The Next Will Rogers? Mark Twain? W.C. Fields?

April 30th, 2007 by xformed

I may have stumbled across the next great social commentator of our time. The person will remain anonymous, but in an email discussion about massive amount of blog hits, here was the salient comment:

If you really want a lot of hits, it seems the best tactic is to write lunatic rants about one or another political side, yielding no sense of an idea that others’ have motivations that might be in the least valid, and that those on your political side (so long as they hew to your personal interpretation) are angels. That’ll reliably draw the 0.5% of the population that gets no affirmation anywhere else.

Whadda ya think? Did he nail it?

I think he does, as evidenced in “Map: Welcome to the Blogosphere”by Stephen Ornes from Discover magazine:


Courtesy of Matthew Hurst

The blogosphere is the most explosive social network you’ll never see. Recent studies suggest that nearly 60 million blogs exist online, and about 175,000 more crop up daily (that’s about 2 every second).

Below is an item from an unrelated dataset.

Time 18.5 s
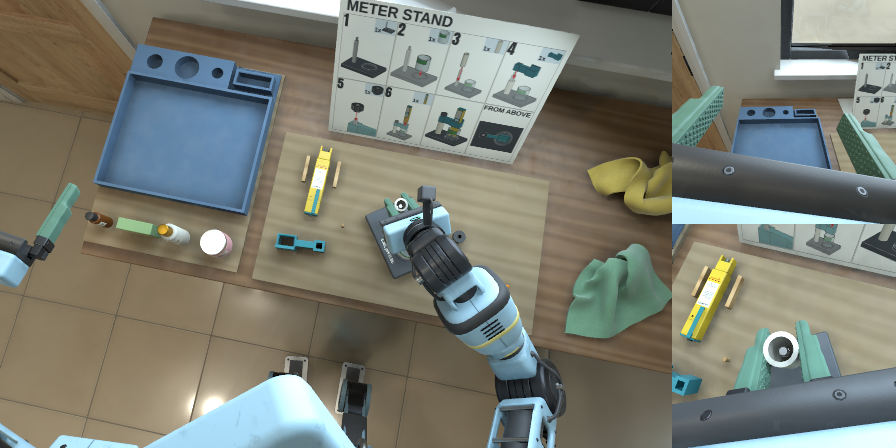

Even though the vast majority of blogs are either abandoned or isolated, many bloggers like to link to other Web sites. These links allow analysts to track trends in blogs and identify the most popular topics of data exchange. Social media expert Matthew Hurst recently collected link data for six weeks and produced this plot of the most active and interconnected parts of the blogosphere.

1 MR. POPULARITY
On the map, white dots represent individual blogs, sized according to number of links. Nearly 500,000 people visit the DailyKos every day, making it one of the world’s most popular blogs. A link from DailyKos is a guaranteed way of attracting Web traffic (and therefore advertising revenue), and as a result DailyKos has a strict link policy. Green links represent one-way links (that is, blog A links to blog B), and blue links indicate reciprocal links (blog B returns the favor).
[…]

Update 5/2/2007: Tech Crunch nails another web phenomena: Digg users determine the news….as they say “Viva La revolution!” (and you thought it was bad when MSM editors decided what would be aired/printed….)

H/T: Little Green Footballs and LGF reader Ward Cleaver

Tracked back @:

This entry was posted on Monday, April 30th, 2007 at 8:22 am and is filed under Blogging, Humor. You can follow any responses to this entry through the RSS 2.0 feed. Both comments and pings are currently closed.

1 response about “The Next Will Rogers? Mark Twain? W.C. Fields?”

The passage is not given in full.